Time Limit: 2000/1000 MS (Java/Others) Memory Limit: 32768/32768 K (Java/Others) Total Submission(s): 3564 Accepted Submission(s): 1484

Problem Description

Given a positive integer N, your task is to calculate the sum of the positive integers less than N which are not coprime to N. A is said to be coprime to B if A, B share no common positive divisors except 1.

Input

For each test case, there is a line containing a positive integer N(1 ≤ N ≤ 1000000000). A line containing a single 0 follows the last test case.

Output

For each test case, you should print the sum module 1000000007 in a line.

Sample Input

   3
4
0

Sample Output

   0
2

Author

GTmac

Source

2010 ACM-ICPC Multi-University Training Contest（7）——Host by HIT

如果暴力用容斥原理计算会超时，但是我觉得思路不错。

然后说一下这道题的正解：在数论书上有个公式，计算小于 n 且与 n 互质的数的和。

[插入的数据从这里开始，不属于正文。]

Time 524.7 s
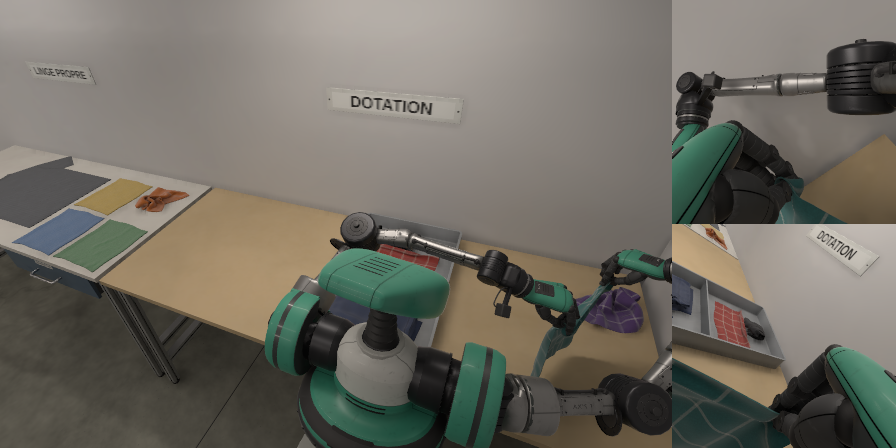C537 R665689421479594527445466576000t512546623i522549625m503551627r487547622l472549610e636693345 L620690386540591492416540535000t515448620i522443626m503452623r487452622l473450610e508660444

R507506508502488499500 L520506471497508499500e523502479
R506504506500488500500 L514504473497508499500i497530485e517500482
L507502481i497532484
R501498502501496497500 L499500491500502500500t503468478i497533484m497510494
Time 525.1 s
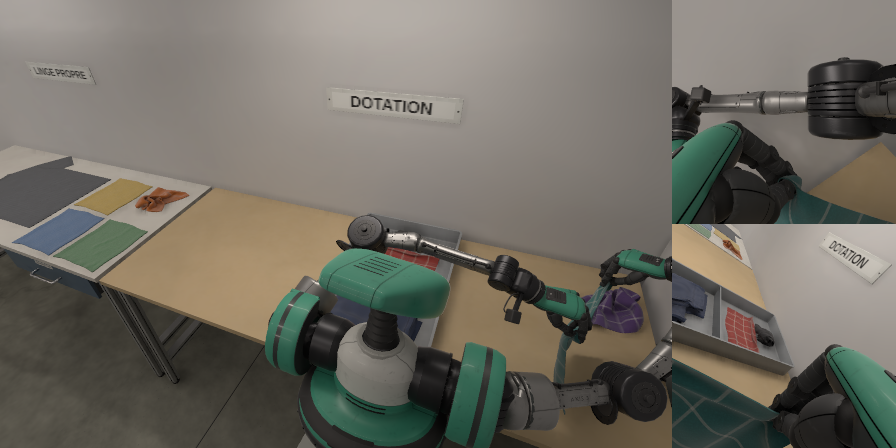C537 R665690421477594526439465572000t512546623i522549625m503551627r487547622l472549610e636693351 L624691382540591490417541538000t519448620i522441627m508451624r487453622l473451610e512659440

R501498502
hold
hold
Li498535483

公式如下：n * Eular ( n ) / 2 （Eular（）表示 n 的欧拉函数值）

代码如下：

#include <cstdio>
__int64 mod = 1e9+7;
int Eular(int n)
{
	int ans = n;
	for (int i = 2 ; i * i <= n ; i++)
	{
		if (n % i == 0)
		{
			ans -= ans / i;
			while (n % i == 0)
				n /= i;
		}
	}
	if (n > 1)
		ans -= ans / n;
	return ans;
}
int main()
{
	int n;
	__int64 ans;
	while (~scanf ("%d",&n) && n)
	{
		if (n == 1)
		{
			printf ("0\n");
			continue;
		}
		ans = ((__int64)(n - 1) * n / 2 - (__int64)n * Eular(n) / 2) % mod;		//套用公式 
		printf ("%I64d\n",ans);
	}
	return 0;
}